10 November 2009

Someone Needs a Serious Chill Pill

That explains, why my sandals go from 0-60 in 5.2 Seconds
Porsche makes a $50,000+ sports car it calls the Cayman.

Crocs, the makers of the ugly sandals, makes a pair of ugly sandals called the Cayman.

For what it's worth, Porsche has sued Crocs the name, claiming violation of trademark.

Honestly, I think that Crocs have a better claim to the name, given that the Caymans (the reptile is a caiman) are an island where one walks on the beach, but that's irrelevant.

The real question is whether there is any possibility of confusion between a 2,954 lb sports car, and a 5 oz shoe.

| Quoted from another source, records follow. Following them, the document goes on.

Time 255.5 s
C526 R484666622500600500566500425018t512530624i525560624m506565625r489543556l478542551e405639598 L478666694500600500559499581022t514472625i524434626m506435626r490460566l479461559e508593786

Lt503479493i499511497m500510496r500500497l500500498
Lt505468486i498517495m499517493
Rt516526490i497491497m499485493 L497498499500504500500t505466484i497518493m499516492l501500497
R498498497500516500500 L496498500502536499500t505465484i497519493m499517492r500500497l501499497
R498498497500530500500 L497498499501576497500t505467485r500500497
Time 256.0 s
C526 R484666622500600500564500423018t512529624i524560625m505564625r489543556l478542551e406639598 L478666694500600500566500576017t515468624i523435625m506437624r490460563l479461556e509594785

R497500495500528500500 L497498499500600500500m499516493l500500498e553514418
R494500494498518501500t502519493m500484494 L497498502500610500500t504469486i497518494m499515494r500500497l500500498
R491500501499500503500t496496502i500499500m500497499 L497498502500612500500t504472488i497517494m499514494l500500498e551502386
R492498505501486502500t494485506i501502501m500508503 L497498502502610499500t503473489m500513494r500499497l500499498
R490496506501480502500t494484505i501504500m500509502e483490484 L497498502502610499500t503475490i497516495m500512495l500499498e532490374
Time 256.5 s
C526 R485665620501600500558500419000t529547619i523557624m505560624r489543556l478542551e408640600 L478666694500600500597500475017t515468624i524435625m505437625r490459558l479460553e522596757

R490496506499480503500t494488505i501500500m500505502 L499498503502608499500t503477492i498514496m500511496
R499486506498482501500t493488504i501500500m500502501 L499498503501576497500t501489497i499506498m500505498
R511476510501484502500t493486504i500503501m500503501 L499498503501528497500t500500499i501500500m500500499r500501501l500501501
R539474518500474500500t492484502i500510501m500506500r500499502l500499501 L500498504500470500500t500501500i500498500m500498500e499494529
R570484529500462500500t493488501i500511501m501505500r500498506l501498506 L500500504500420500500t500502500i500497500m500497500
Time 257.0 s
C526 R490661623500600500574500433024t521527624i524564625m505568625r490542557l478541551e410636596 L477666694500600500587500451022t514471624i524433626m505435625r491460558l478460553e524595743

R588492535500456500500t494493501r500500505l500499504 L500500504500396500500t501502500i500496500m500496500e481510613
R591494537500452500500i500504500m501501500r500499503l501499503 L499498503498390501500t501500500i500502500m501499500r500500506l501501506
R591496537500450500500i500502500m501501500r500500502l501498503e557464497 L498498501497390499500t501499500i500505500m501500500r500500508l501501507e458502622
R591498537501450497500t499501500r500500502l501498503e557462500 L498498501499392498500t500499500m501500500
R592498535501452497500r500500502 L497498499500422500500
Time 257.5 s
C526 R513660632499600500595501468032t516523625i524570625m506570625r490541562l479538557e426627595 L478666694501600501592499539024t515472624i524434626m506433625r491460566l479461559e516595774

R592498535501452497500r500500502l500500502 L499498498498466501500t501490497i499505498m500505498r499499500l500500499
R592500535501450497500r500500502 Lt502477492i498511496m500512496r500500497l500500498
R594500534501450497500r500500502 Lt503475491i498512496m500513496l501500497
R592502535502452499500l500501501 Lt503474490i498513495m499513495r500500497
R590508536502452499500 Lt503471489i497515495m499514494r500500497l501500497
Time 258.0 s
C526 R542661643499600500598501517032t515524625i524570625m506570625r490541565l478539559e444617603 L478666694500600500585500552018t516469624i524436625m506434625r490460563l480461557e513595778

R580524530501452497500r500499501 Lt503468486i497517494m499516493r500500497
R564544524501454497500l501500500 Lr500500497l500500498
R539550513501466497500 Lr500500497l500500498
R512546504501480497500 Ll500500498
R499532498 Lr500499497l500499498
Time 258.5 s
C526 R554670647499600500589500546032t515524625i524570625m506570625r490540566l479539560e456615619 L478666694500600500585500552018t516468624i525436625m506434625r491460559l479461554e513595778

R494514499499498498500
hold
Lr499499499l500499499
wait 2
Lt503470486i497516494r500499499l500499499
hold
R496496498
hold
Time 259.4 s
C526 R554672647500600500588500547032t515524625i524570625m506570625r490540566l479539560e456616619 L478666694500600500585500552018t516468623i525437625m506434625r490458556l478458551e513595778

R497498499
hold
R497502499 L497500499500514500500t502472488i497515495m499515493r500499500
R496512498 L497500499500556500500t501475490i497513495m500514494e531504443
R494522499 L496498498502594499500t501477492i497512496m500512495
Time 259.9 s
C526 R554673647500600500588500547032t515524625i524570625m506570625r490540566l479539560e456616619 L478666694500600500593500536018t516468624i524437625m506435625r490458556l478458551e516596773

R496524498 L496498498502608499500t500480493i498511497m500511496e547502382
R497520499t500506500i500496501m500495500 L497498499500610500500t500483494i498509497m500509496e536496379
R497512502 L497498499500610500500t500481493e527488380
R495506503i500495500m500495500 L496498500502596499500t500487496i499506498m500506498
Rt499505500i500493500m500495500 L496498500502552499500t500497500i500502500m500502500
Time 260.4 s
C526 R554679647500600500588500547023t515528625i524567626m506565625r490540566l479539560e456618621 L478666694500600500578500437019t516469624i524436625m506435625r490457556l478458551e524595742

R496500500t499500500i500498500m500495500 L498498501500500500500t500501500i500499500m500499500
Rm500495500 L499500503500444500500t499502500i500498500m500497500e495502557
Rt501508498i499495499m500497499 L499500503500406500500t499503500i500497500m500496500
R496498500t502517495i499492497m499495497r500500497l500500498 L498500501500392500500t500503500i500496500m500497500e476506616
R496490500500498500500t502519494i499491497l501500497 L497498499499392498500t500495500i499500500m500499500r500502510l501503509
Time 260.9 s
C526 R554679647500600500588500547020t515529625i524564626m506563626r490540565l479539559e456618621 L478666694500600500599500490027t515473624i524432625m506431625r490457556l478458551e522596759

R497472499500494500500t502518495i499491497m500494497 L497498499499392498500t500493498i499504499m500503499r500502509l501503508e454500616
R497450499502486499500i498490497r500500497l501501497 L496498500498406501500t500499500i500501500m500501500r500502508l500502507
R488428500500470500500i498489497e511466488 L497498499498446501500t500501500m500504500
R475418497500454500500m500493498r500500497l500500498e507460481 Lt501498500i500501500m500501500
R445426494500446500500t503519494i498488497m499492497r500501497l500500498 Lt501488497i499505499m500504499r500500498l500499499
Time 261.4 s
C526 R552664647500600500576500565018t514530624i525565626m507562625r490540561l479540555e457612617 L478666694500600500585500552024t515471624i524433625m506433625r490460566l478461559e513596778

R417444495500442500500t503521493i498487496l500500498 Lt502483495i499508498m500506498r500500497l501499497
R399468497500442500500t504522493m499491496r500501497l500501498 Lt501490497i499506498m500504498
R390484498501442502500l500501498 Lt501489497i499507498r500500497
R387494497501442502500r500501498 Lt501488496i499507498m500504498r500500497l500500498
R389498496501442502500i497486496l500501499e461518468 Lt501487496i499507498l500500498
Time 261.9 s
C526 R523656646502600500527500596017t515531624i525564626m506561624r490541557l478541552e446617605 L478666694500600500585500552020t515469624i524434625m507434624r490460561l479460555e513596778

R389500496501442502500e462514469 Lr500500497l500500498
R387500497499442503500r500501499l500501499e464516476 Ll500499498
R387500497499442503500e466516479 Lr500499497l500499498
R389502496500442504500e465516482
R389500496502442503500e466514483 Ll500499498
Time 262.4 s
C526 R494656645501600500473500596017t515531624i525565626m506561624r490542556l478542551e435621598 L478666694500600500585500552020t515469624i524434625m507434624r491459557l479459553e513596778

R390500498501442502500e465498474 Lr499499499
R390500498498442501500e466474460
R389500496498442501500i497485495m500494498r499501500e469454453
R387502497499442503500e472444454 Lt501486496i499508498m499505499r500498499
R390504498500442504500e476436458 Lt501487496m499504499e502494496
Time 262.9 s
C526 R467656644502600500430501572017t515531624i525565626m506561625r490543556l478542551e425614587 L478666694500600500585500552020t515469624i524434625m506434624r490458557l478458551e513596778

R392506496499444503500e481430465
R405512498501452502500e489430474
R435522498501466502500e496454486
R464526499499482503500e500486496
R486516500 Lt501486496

The purpose of a trademark is not to give a company exclusive use of a name, but to avoid consumer confusion, and as best as I can tell the shoes predate the car anyway (see comments here), which would strongly imply that Crocs has the advantage such as it is.

In any case, Porsche got an injunction against the shoes in Germany, but Germany has weird IP law.*

*This is what got us that Mercedes ad where they say that they have a patent on crumple zones, but "Never enforced the Patent". They never enforced the patent, because it is not recognized anywhere else in the world.

I believe Germany changed their patent laws at some point in the 1970s.

I offer the caveat that these comments in the footnotes regarding the Mercedes patent are recollections of a conversation over a decade ago vague 20+ year old memories though, so YMMV, though a Google search does have people who recall the ad.